Du Qi-Shi, Huang Ri-Bo, Chou Kuo-Chen
Guangxi University, Key Laboratory of Subtropical Bioresource Conservation and Utilization of Guangxi, Nanning, Guangxi, 530004, China.
Curr Protein Pept Sci. 2008 Jun;9(3):248-60. doi: 10.2174/138920308784534005.
This review is to summarize three new QSAR (quantitative structure-activity relationship) methods recently developed in our group and their applications for drug design.
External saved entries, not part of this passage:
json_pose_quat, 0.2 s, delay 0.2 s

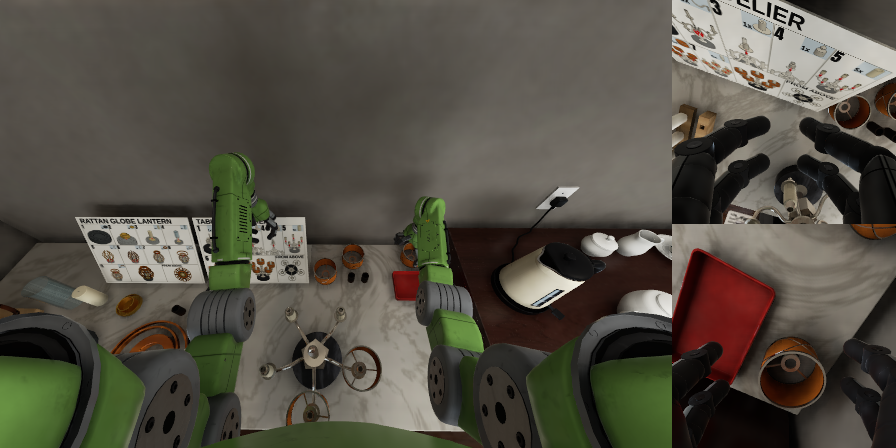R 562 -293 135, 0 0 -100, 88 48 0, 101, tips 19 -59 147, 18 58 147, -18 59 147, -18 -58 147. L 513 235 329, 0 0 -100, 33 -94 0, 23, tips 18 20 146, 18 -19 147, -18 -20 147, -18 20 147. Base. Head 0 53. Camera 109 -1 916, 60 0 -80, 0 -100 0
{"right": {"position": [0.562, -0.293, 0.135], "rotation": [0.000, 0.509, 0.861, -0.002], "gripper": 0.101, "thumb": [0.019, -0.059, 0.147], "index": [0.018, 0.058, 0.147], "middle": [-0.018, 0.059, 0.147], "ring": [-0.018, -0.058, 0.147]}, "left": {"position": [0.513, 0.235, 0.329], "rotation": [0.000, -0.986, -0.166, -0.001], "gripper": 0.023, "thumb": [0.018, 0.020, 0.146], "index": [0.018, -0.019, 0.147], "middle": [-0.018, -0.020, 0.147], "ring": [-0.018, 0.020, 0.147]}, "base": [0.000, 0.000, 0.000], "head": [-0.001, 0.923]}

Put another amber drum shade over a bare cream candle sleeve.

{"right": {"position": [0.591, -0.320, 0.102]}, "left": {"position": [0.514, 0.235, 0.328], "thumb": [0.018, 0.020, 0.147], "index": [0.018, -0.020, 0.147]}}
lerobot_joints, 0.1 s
Based on more solid theoretical models and advanced mathematical techniques, the conventional QSAR technique has been recast in the following three aspects. (1) In the fragment-based two dimensional QSAR, or abbreviated as FB-QSAR, the molecular structures in a family of drug candidates are divided into several fragments according to the substitutes being investigated. The bioactivities of drug candidates are correlated with physicochemical properties of the molecular fragments through two sets of coefficients: one is for the physicochemical properties and the other for the molecular fragments. (2) In the multiple field three dimensional QSAR, or MF-3D-QSAR, more molecular potential fields are integrated into the comparative molecular field analysis (CoMFA) through two sets of coefficients: one is for the potential fields and the other for the Cartesian three dimensional grid points. (3) In the AABPP (amino acid-based peptide prediction), the bioactivities of peptides or proteins are correlated with the physicochemical properties of all or partial residues of the sequence through two sets of coefficients: one is for the physicochemical properties of amino acids and the other for the weight factors of the residues. Meanwhile, an iterative double least square (IDLS) technique is developed for solving the two sets of coefficients in a training dataset alternately and iteratively. Using the two sets of coefficients, one can predict the bioactivity of a query peptide, protein, or drug candidate. Compared with the old methods, the new QSAR approaches as summarized in this review possess machine learning ability, can remarkably enhance the prediction power, and provide more structural information. Meanwhile, the future challenge and possible development in this area have been briefly addressed as well.
本综述旨在总结我们团队最近开发的三种新的定量构效关系(QSAR)方法及其在药物设计中的应用。基于更坚实的理论模型和先进的数学技术,传统的QSAR技术在以下三个方面进行了重塑。(1)在基于片段的二维QSAR(简称为FB-QSAR)中,根据所研究的取代基,将一类候选药物的分子结构划分为几个片段。候选药物的生物活性通过两组系数与分子片段的物理化学性质相关联:一组用于物理化学性质,另一组用于分子片段。(2)在多场三维QSAR(或MF-3D-QSAR)中,通过两组系数将更多的分子势场整合到比较分子场分析(CoMFA)中:一组用于势场,另一组用于笛卡尔三维网格点。(3)在基于氨基酸的肽预测(AABPP)中,肽或蛋白质的生物活性通过两组系数与序列中所有或部分残基的物理化学性质相关联:一组用于氨基酸的物理化学性质,另一组用于残基的权重因子。同时,开发了一种迭代双最小二乘法(IDLS)技术,用于在训练数据集中交替迭代求解这两组系数。使用这两组系数,可以预测查询肽、蛋白质或候选药物的生物活性。与旧方法相比,本综述中总结的新QSAR方法具有机器学习能力,可以显著提高预测能力,并提供更多的结构信息。同时,也简要讨论了该领域未来的挑战和可能的发展。